In the Writings of Seun K'ing, Book I. page 2, we find some words of Ana. XV. xxx.; p. 6, those of XIV. xxv. In Book VIII. p. 13, we have some words of Ana. II. xvii. But in these three instances there is no mark of quotation.

In the Writings of Chwang, I have noted only one passage where the words of the Analects are reproduced. Ana. XVIII. v. is found, but with large additions, and no reference of quotation, in his treatise on "The state of Men in the world, Intermediate," placed, that is, between Heaven and Earth. In all these Works, as well as in those of Lee and Mih, the references to Confucius and his disciples, and to many circumstances of his life, are numerous.1 The quotations of sayings of his not found in the Analects are likewise many, especially in the Doctrine of the Mean, in Mencius, and in the works of Chwang. Those in the latter are mostly burlesques, but those by the orthodox writers have more or less of classical authority. Some of them may be found in the Kea Yu, or "Family Sayings," and in parts of the Le Ke, while others are only known to us by their occurrence in these Writings.

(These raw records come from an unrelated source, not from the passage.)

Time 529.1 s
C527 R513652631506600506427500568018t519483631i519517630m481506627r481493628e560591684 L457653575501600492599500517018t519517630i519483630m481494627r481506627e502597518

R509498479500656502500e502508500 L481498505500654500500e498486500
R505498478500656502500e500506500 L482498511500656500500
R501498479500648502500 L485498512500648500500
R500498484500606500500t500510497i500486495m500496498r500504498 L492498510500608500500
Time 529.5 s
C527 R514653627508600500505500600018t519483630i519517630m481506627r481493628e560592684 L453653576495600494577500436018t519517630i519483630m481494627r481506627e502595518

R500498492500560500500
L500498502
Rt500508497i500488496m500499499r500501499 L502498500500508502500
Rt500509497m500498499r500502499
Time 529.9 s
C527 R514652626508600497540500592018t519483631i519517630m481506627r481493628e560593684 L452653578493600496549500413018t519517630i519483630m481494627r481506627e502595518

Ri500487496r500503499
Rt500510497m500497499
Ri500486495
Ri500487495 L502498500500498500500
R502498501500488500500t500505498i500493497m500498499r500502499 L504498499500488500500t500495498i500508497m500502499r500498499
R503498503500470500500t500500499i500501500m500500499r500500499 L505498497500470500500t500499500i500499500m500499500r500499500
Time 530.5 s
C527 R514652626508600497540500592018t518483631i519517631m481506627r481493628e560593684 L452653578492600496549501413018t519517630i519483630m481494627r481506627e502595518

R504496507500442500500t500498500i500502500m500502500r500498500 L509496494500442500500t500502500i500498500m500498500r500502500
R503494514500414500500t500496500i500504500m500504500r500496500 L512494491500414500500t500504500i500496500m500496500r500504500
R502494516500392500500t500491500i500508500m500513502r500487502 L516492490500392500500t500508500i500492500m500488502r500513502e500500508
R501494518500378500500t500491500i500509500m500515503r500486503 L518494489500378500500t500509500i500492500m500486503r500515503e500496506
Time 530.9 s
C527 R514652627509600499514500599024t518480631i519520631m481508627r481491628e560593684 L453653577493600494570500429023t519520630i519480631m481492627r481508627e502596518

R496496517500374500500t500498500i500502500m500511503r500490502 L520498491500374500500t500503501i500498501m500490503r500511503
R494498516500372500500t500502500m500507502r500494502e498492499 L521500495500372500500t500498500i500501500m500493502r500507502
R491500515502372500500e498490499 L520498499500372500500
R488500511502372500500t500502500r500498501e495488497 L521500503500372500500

Altogether, they do not supply the evidence, for which I am in quest, of the existence of the Analects as a distinct Work; bearing the name of the Lun Yu, prior to the Ts'in dynasty. They leave the presumption, however, in favour of those conclusions, which arises from the facts stated in the first section, undisturbed. They confirm it rather. They show that there was abundance of materials at hand to the scholars of Han, to compile a much larger Work with the same title, if they had felt it their duty to do the business of compilation, and not that of editing.

1 In Mih's chapter against the Literati, he mentions some of the characteristics of Confucius, in the very words of the 10th Book of the Analects.